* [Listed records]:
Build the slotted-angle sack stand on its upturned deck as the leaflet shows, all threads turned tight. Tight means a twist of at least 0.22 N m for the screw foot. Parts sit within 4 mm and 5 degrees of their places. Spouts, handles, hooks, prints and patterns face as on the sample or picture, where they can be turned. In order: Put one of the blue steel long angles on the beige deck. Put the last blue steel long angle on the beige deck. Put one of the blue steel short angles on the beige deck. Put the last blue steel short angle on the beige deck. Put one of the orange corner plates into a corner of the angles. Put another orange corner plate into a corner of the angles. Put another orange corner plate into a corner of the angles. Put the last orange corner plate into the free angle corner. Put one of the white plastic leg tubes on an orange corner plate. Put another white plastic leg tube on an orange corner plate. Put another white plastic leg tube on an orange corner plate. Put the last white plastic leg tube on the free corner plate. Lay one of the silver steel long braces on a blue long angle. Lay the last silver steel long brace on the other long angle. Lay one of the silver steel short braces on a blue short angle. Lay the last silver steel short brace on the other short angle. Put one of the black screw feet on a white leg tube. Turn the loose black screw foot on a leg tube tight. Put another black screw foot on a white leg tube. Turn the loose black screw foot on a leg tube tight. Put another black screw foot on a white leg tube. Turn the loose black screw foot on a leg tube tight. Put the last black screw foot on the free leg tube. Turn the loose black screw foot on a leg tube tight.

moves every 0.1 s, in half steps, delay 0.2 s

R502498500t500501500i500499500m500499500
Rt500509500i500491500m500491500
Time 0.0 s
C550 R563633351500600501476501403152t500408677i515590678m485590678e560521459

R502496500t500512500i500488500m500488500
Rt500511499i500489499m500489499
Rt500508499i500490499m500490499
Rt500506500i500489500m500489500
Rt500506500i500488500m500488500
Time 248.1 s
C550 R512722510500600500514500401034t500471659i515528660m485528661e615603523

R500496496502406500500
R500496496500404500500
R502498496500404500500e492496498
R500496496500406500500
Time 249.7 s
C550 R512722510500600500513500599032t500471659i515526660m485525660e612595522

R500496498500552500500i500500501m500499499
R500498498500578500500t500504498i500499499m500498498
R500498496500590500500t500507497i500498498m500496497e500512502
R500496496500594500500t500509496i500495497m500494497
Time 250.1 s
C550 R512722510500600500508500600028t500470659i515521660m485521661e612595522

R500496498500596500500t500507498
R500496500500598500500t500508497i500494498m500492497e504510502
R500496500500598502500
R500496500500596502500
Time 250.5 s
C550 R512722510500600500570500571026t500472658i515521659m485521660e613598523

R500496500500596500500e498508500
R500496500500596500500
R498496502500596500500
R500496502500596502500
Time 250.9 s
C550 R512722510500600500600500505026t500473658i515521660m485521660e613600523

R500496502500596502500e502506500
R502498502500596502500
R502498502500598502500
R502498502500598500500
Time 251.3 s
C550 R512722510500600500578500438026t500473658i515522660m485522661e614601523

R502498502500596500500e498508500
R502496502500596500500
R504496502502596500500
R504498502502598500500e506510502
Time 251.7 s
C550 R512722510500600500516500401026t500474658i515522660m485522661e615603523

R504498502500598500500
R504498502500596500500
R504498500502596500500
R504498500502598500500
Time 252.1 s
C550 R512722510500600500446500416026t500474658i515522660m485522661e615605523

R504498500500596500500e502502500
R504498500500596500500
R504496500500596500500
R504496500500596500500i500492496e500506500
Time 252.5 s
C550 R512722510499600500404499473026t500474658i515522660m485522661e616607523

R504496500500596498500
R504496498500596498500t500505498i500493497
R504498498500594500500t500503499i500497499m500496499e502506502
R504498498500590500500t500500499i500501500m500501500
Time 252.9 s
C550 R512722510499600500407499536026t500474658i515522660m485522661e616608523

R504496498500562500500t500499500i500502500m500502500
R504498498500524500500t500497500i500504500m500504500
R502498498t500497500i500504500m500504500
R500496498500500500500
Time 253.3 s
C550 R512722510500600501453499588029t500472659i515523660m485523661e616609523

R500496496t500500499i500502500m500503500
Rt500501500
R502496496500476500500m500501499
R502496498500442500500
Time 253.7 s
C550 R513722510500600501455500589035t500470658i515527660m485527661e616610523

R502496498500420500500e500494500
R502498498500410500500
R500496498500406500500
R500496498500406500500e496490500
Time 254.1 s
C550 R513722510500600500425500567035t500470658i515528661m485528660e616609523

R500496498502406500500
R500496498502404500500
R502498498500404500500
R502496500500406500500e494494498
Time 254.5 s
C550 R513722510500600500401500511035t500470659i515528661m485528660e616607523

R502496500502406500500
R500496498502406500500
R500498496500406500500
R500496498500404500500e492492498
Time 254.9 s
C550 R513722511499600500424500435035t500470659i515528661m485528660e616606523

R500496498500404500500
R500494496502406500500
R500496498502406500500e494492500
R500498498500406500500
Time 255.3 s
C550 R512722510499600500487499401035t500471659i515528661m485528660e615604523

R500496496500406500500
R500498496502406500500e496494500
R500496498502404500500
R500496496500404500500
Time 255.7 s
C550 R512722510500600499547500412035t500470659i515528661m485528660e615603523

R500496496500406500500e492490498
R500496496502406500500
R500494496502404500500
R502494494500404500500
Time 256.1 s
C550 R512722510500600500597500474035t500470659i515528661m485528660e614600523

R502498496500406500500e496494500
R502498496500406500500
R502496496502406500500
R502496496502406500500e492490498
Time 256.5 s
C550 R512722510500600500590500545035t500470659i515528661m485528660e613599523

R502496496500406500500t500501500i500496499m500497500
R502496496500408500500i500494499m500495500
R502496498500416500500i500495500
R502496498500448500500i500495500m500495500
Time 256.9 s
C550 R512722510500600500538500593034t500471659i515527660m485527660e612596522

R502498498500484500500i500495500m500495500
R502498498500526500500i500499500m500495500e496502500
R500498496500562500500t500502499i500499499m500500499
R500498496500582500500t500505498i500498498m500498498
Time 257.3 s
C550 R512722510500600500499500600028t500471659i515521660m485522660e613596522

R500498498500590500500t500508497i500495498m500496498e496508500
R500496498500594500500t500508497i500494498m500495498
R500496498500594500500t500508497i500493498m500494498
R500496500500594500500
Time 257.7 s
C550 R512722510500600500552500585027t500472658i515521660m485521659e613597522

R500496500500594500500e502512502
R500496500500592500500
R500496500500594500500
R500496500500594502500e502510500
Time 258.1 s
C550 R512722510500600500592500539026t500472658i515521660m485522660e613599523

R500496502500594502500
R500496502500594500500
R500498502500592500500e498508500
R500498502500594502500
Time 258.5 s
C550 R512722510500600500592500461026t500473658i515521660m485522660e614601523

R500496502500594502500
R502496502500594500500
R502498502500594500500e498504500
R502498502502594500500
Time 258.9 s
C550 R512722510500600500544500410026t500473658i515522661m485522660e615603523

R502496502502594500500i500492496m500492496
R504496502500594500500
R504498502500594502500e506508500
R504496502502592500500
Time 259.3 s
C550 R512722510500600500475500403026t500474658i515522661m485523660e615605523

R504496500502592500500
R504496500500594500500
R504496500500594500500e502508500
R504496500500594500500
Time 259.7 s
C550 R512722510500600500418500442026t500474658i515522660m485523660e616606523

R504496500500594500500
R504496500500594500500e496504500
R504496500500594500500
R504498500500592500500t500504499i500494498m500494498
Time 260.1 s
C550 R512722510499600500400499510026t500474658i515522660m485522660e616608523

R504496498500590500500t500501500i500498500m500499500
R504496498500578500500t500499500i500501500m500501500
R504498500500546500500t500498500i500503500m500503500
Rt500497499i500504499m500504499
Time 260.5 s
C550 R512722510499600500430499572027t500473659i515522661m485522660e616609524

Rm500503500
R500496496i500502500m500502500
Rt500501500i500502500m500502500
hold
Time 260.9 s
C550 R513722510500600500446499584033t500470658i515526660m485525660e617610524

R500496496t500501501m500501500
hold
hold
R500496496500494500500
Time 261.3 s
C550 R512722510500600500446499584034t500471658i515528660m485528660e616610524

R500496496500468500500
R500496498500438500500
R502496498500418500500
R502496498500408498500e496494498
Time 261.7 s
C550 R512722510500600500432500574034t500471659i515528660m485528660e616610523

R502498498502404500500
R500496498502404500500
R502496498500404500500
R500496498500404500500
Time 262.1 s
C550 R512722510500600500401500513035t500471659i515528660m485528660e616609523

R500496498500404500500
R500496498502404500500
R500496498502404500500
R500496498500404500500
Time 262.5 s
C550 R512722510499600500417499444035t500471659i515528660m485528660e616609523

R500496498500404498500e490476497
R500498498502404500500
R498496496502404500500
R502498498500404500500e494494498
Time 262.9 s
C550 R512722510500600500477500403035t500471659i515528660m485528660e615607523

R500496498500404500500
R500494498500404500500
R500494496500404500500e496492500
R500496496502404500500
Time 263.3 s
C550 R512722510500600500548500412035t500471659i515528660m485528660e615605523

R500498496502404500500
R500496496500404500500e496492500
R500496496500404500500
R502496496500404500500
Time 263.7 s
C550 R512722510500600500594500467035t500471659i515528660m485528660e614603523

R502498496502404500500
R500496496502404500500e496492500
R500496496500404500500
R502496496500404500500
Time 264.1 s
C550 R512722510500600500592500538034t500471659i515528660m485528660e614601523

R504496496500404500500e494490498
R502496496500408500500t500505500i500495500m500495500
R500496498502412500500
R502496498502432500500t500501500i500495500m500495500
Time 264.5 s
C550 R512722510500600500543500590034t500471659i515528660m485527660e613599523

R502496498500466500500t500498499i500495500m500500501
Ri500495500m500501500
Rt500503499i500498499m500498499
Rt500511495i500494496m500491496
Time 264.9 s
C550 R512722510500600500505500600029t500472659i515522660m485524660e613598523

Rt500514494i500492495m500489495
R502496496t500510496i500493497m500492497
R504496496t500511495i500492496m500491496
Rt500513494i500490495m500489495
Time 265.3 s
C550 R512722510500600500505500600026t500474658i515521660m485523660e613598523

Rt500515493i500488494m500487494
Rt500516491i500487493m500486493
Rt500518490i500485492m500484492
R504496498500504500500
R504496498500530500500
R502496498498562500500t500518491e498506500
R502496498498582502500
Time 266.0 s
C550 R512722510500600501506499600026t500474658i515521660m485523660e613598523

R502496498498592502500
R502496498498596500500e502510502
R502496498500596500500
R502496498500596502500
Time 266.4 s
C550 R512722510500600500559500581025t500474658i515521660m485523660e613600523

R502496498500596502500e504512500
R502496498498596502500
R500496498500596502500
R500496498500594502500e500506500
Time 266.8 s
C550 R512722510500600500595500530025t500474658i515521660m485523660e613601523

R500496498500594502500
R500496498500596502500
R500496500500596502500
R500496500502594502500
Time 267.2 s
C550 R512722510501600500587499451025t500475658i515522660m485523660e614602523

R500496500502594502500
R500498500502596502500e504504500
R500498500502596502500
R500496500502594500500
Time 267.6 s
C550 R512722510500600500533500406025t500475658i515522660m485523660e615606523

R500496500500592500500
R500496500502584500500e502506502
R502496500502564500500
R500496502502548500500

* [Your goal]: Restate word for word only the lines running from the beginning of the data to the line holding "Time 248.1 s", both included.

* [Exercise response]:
Build the slotted-angle sack stand on its upturned deck as the leaflet shows, all threads turned tight. Tight means a twist of at least 0.22 N m for the screw foot. Parts sit within 4 mm and 5 degrees of their places. Spouts, handles, hooks, prints and patterns face as on the sample or picture, where they can be turned. In order: Put one of the blue steel long angles on the beige deck. Put the last blue steel long angle on the beige deck. Put one of the blue steel short angles on the beige deck. Put the last blue steel short angle on the beige deck. Put one of the orange corner plates into a corner of the angles. Put another orange corner plate into a corner of the angles. Put another orange corner plate into a corner of the angles. Put the last orange corner plate into the free angle corner. Put one of the white plastic leg tubes on an orange corner plate. Put another white plastic leg tube on an orange corner plate. Put another white plastic leg tube on an orange corner plate. Put the last white plastic leg tube on the free corner plate. Lay one of the silver steel long braces on a blue long angle. Lay the last silver steel long brace on the other long angle. Lay one of the silver steel short braces on a blue short angle. Lay the last silver steel short brace on the other short angle. Put one of the black screw feet on a white leg tube. Turn the loose black screw foot on a leg tube tight. Put another black screw foot on a white leg tube. Turn the loose black screw foot on a leg tube tight. Put another black screw foot on a white leg tube. Turn the loose black screw foot on a leg tube tight. Put the last black screw foot on the free leg tube. Turn the loose black screw foot on a leg tube tight.

moves every 0.1 s, in half steps, delay 0.2 s

R502498500t500501500i500499500m500499500
Rt500509500i500491500m500491500
Time 0.0 s
C550 R563633351500600501476501403152t500408677i515590678m485590678e560521459

R502496500t500512500i500488500m500488500
Rt500511499i500489499m500489499
Rt500508499i500490499m500490499
Rt500506500i500489500m500489500
Rt500506500i500488500m500488500
Time 248.1 s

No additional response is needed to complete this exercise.